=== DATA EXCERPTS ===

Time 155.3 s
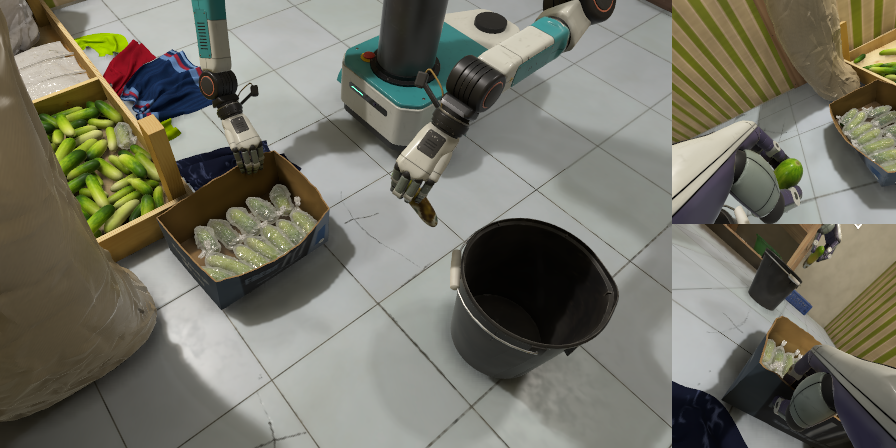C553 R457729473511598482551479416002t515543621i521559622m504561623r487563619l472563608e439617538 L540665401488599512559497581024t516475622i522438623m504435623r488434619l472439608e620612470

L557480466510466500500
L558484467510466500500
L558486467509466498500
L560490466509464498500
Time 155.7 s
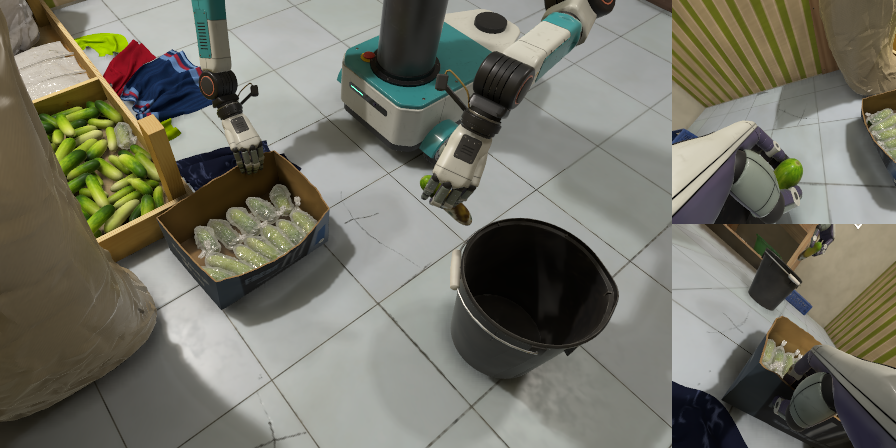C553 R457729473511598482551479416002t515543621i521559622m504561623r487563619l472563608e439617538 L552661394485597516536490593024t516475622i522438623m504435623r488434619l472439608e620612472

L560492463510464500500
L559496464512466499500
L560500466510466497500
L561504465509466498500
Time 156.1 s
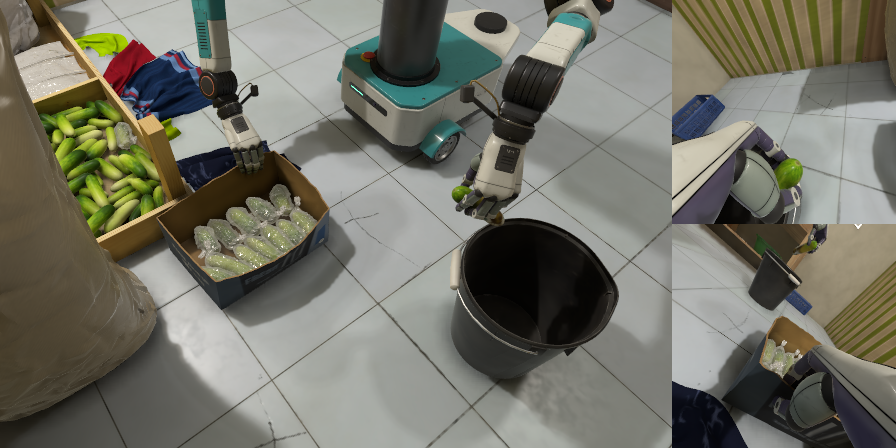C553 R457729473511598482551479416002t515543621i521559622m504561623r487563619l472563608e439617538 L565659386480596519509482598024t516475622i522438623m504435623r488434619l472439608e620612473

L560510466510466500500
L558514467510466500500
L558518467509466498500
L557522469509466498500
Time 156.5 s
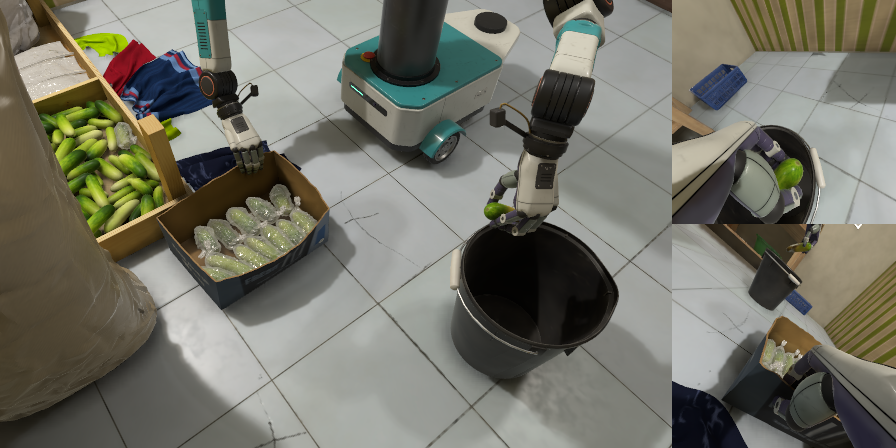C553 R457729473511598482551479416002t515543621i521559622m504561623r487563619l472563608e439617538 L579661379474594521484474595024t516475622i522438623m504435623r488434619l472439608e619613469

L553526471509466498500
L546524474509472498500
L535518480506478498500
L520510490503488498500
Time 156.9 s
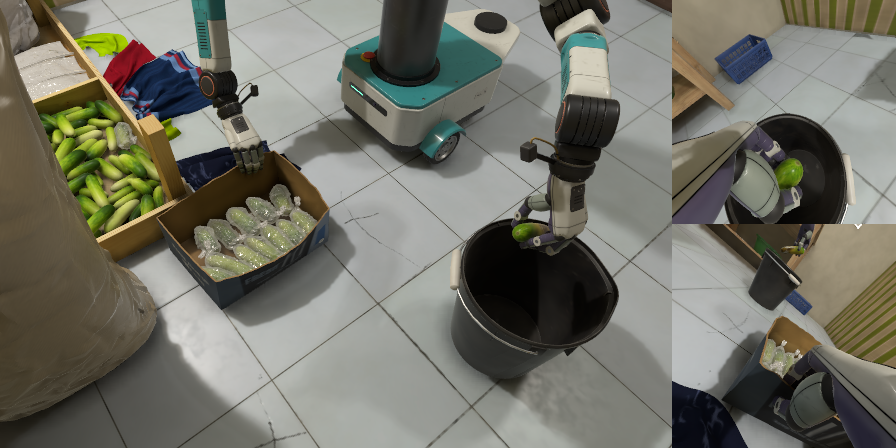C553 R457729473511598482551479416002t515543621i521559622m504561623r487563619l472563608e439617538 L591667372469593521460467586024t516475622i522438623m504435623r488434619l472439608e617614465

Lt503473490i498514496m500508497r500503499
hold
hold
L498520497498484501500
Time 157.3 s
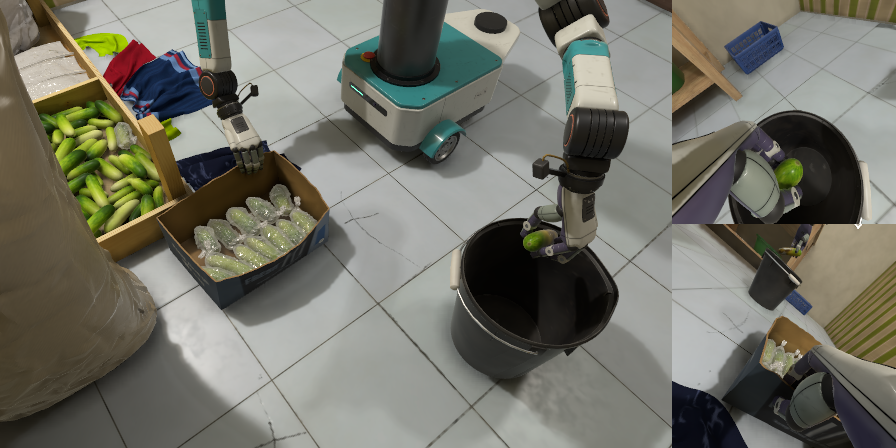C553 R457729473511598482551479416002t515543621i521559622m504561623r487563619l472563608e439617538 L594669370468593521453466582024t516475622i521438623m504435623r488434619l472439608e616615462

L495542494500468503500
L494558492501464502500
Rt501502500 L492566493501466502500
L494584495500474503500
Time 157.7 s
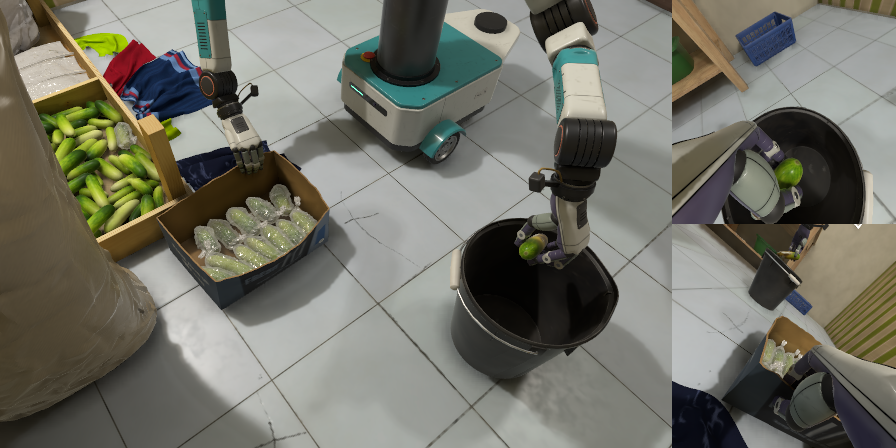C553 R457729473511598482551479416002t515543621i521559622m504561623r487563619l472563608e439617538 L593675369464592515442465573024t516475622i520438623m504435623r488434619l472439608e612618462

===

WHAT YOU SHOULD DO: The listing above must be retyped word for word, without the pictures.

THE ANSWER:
Time 155.3 s
C553 R457729473511598482551479416002t515543621i521559622m504561623r487563619l472563608e439617538 L540665401488599512559497581024t516475622i522438623m504435623r488434619l472439608e620612470

L557480466510466500500
L558484467510466500500
L558486467509466498500
L560490466509464498500
Time 155.7 s
C553 R457729473511598482551479416002t515543621i521559622m504561623r487563619l472563608e439617538 L552661394485597516536490593024t516475622i522438623m504435623r488434619l472439608e620612472

L560492463510464500500
L559496464512466499500
L560500466510466497500
L561504465509466498500
Time 156.1 s
C553 R457729473511598482551479416002t515543621i521559622m504561623r487563619l472563608e439617538 L565659386480596519509482598024t516475622i522438623m504435623r488434619l472439608e620612473

L560510466510466500500
L558514467510466500500
L558518467509466498500
L557522469509466498500
Time 156.5 s
C553 R457729473511598482551479416002t515543621i521559622m504561623r487563619l472563608e439617538 L579661379474594521484474595024t516475622i522438623m504435623r488434619l472439608e619613469

L553526471509466498500
L546524474509472498500
L535518480506478498500
L520510490503488498500
Time 156.9 s
C553 R457729473511598482551479416002t515543621i521559622m504561623r487563619l472563608e439617538 L591667372469593521460467586024t516475622i522438623m504435623r488434619l472439608e617614465

Lt503473490i498514496m500508497r500503499
hold
hold
L498520497498484501500
Time 157.3 s
C553 R457729473511598482551479416002t515543621i521559622m504561623r487563619l472563608e439617538 L594669370468593521453466582024t516475622i521438623m504435623r488434619l472439608e616615462

L495542494500468503500
L494558492501464502500
Rt501502500 L492566493501466502500
L494584495500474503500
Time 157.7 s
C553 R457729473511598482551479416002t515543621i521559622m504561623r487563619l472563608e439617538 L593675369464592515442465573024t516475622i520438623m504435623r488434619l472439608e612618462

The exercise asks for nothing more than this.